For example, the if statement in the following example infers a D latch because there is no else clause. The Verilog code specifies a value for output Q only when input GATE has a logic 1 value. As a result, output Q becomes a latched value.

   always @ (DATA or GATE) begin
      if (GATE) begin
         Q = DATA;
      end
   end

The case statement in the following example infers D latches, because the case statement does not provide assignments to decimal for values of I between 10 and 15.

   always @(I) begin
      case(I)
         4'h0: decimal= 10'b0000000001;
         4'h1: decimal= 10'b0000000010;
         4'h2: decimal= 10'b0000000100;
         4'h3: decimal= 10'b0000001000;
         4'h4: decimal= 10'b0000010000;
         4'h5: decimal= 10'b0000100000;
         4'h6: decimal= 10'b0001000000;
         4'h7: decimal= 10'b0010000000;
         4'h8: decimal= 10'b0100000000;
         4'h9: decimal= 10'b1000000000;
      endcase
   end

To avoid latch inference, assign a value to the signal under all conditions. To avoid latch inference by the if statement in the above example, modify the block as shown in the examples below. To avoid latch inference by the case statement in the above example, add the following statement before the endcase statement.

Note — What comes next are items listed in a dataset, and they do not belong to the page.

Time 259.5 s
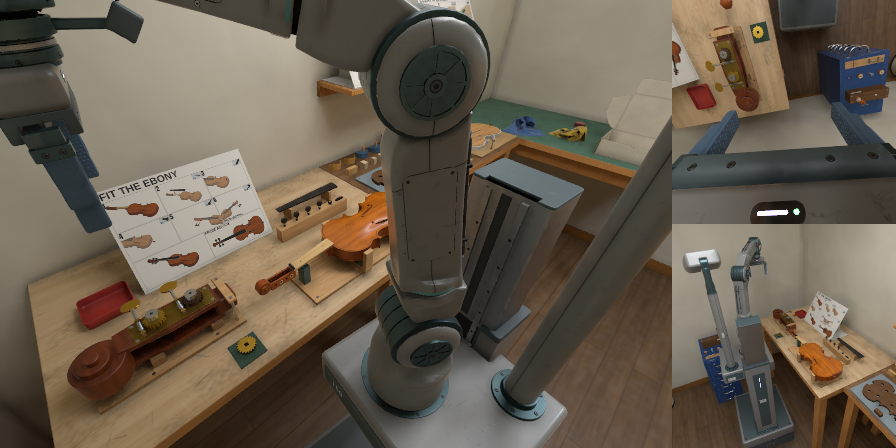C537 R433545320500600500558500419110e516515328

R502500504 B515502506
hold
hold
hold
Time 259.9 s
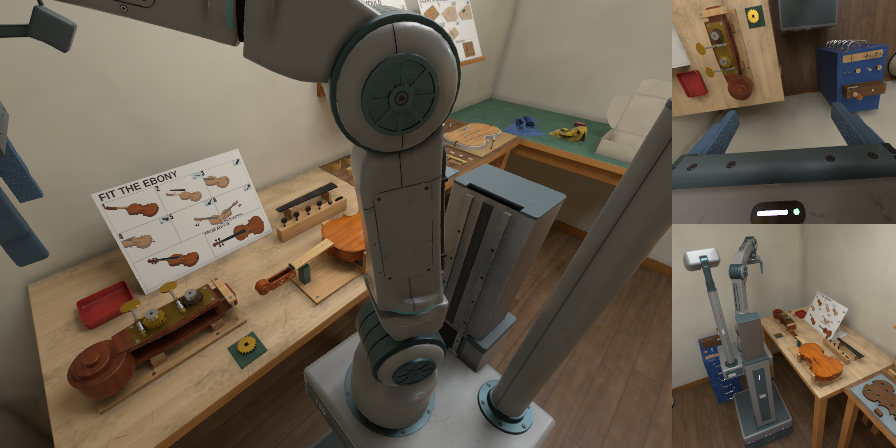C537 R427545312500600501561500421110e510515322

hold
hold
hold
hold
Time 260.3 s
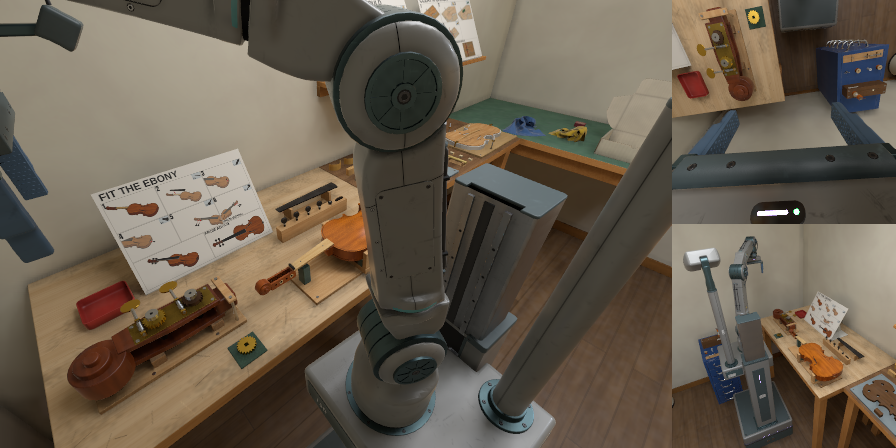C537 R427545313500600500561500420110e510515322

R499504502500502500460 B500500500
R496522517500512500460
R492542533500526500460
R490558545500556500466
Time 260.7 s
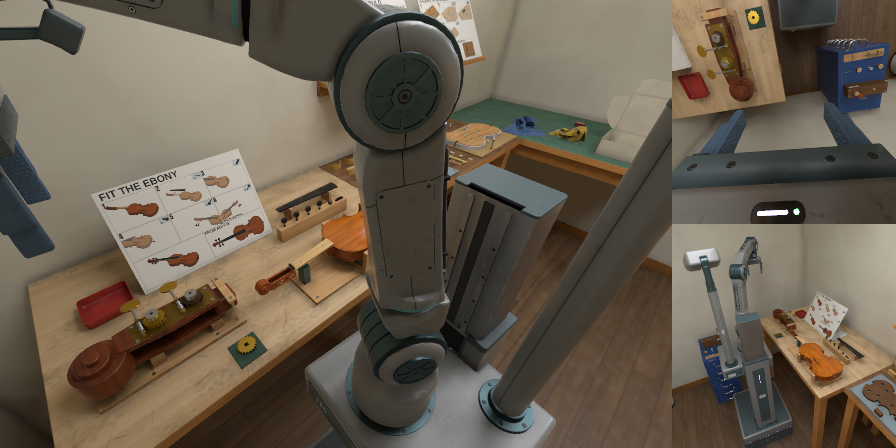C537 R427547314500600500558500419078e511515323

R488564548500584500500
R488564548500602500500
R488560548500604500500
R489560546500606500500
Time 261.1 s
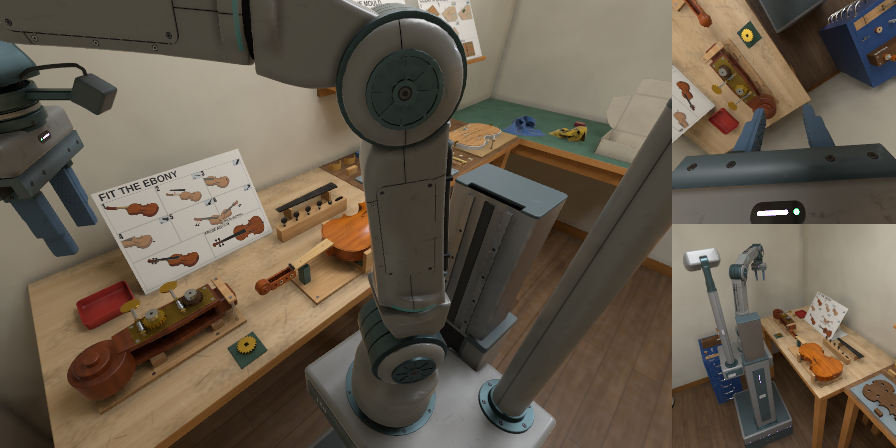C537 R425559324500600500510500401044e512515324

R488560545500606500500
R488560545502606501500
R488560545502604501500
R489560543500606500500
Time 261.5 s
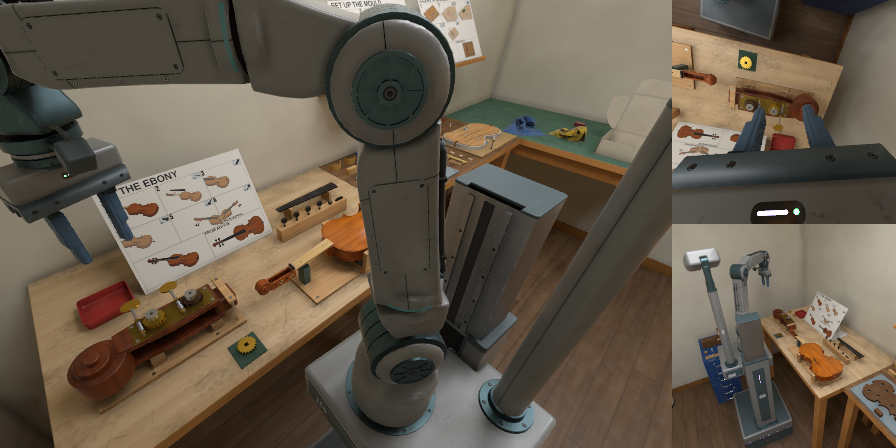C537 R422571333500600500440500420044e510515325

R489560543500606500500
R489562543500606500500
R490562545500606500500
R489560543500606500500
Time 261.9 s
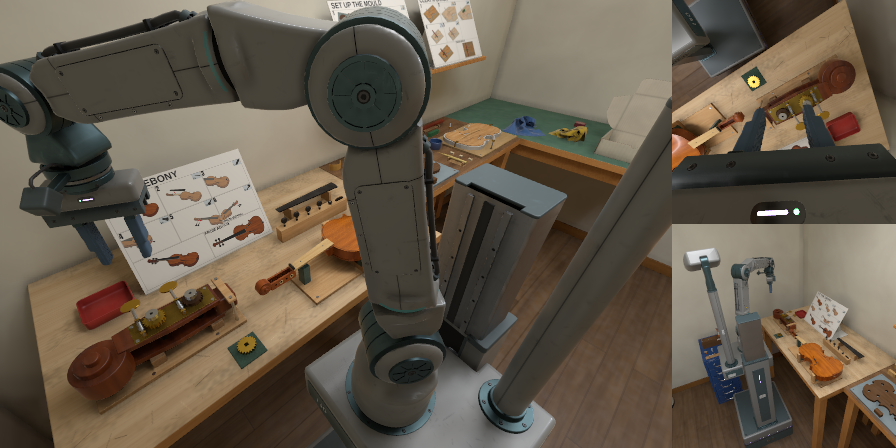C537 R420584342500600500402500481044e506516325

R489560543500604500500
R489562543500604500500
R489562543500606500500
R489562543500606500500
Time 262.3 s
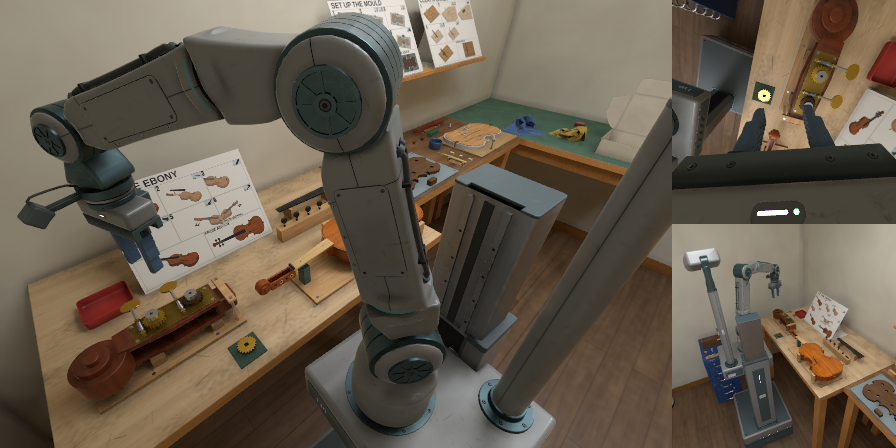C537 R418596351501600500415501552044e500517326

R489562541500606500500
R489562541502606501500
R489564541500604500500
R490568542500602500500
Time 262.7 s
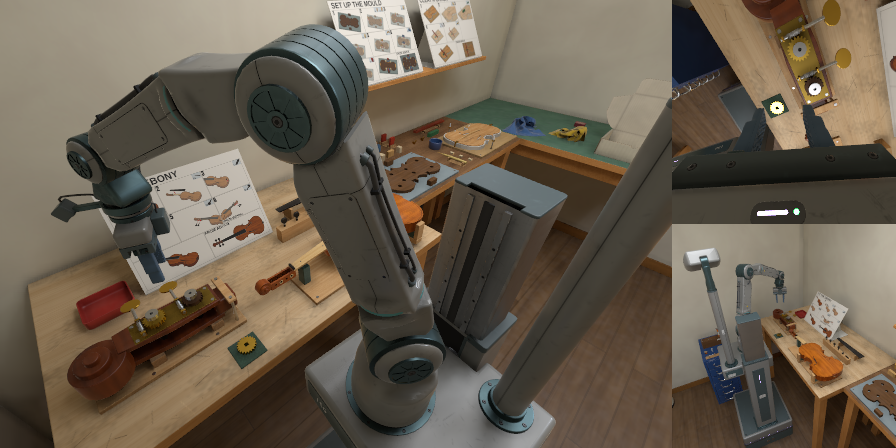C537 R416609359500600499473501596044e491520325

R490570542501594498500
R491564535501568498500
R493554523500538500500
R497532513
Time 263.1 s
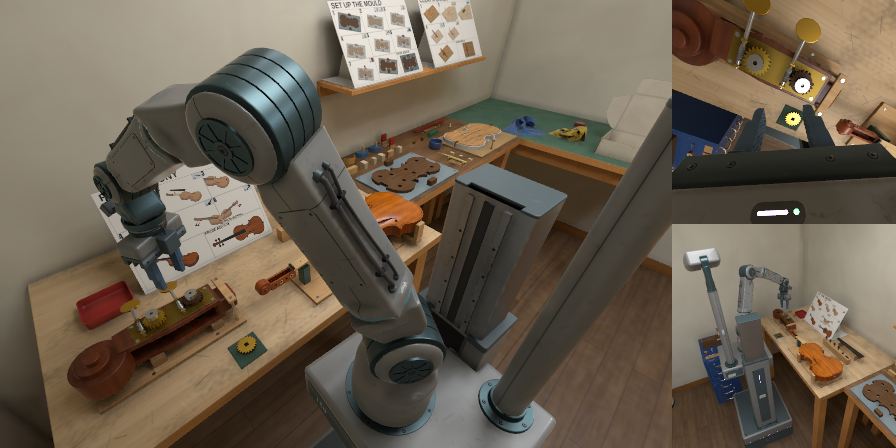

default: decimal= 10'b0000000000;

The following example shows how to avoid latch inference.

   always @ (DATA, GATE) begin
      Q = 0;
      if (GATE) 
         Q = DATA;
   end

The following example shows another way to avoid latch inference.

   always @ (DATA, GATE) begin
      if (GATE) 
         Q = DATA;
      else 
         Q = 0;
   end

Variables declared locally within a subprogram do not hold their value over time, because every time a subprogram is called, its variables are reinitialized. Therefore, Foundation Express does not infer latches for variables declared in subprograms. In the following example, Foundation Express does not infer a latch for output Q.

   function MY_FUNC
      input DATA, GATE;
      reg STATE;

      begin
         if (GATE) begin
            STATE = DATA;
         end
         MY_FUNC = STATE;
      end
   end function
   . . .
   Q = MY_FUNC(DATA, GATE);

The following sections provide truth tables, code examples, and figures for these types of D latches.

Simple D latch
D latch with asynchronous set or reset
D latch with asynchronous set and reset

Simple D Latch

When you infer a D latch, control the gate and data signals from the top-level design ports or through combinatorial logic. Gate and data signals that can be controlled ensure that simulation can initialize the design.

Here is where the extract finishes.